Seurat_preprocessing <- function(counts, project = "Scissor_Single_Cell", min.cells = 400, min.features = 0,
                                 normalization.method = "LogNormalize", scale.factor = 10000,
                                 selection.method = "vst", resolution = 0.6,
                                 dims_Neighbors = 1:10, dims_TSNE = 1:10, dims_UMAP = 1:10,
                                 verbose = TRUE){
    library(Seurat)
    data <- CreateSeuratObject(counts = counts, project = project, min.cells = min.cells, min.features = min.features)
    data <- NormalizeData(object = data, normalization.method = normalization.method, scale.factor = scale.factor, verbose = verbose)
    data <- FindVariableFeatures(object = data, selection.method = selection.method, verbose = verbose)
    data <- ScaleData(object = data, verbose = verbose)
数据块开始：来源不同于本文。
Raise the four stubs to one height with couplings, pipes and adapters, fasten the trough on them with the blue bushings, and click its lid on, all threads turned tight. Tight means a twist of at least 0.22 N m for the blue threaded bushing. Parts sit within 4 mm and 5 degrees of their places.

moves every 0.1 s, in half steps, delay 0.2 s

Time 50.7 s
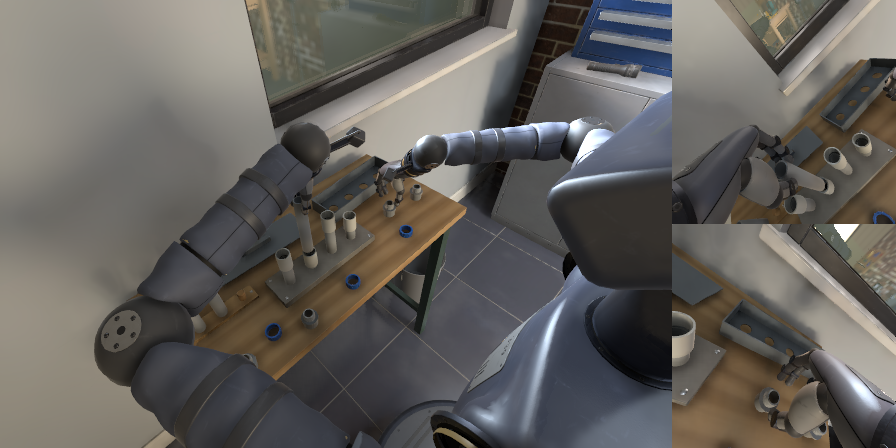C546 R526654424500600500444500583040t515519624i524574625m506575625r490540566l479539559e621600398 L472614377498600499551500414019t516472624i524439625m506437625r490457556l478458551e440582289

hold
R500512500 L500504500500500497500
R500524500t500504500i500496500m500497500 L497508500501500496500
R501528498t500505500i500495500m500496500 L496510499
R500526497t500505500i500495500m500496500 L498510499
    data <- RunPCA(object = data, features = VariableFeatures(data), verbose = verbose)
    data <- FindNeighbors(object = data, dims = dims_Neighbors, verbose = verbose)
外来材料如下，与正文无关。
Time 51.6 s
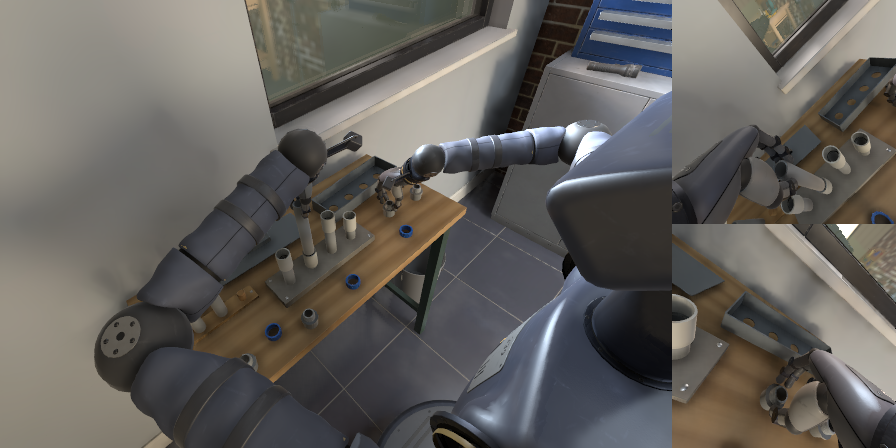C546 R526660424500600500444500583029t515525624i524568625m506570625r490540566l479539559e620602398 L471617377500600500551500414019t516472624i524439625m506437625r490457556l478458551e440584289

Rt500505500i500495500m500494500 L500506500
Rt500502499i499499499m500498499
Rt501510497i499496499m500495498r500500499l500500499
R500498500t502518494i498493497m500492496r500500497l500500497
    data <- FindClusters( object = data, resolution = resolution, verbose = verbose)
    data <- RunTSNE(object = data, dims = dims_TSNE)
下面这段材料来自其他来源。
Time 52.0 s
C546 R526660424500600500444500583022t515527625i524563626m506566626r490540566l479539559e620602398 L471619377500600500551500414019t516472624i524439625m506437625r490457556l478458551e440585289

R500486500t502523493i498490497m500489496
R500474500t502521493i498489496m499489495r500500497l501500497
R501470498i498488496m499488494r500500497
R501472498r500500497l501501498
    data <- RunUMAP(object = data, dims = dims_UMAP, verbose = verbose)

    return(data)
}

来源：https://github.com/sunduanchen/Scissor/blob/master/R/Seurat_preprocessing.R

在过去的几年里，UMAP已经取代t-SNE成为scRNA-seq数据的默认可视化方法。与图聚类类似，UMAP生成细胞的最近邻图，根据相似度的强弱对每个细胞间的连接进行加权，然后将图形嵌入到二维空间中。还可以使用PAGA图初始化UMAP，以生成连续开发数据集的高度精确可视化。在实践中，人们发现UMAP在可视化数据集的局部结构方面表现得和t-SNE一样好，包括分离密切相关的细胞类型，同时在可视化数据的全局属性方面表现得更好。因此，对于大多数用户来说，UMAP是一个非常有用的默认可视化选项。对UMAP和t-SNE的其他测试表明，初始化这些方法的方式对它们的整体性能非常重要。实际上，在使用PCA初始化时，t-SNE和UMAP在保存全局结构方面表现得同样好。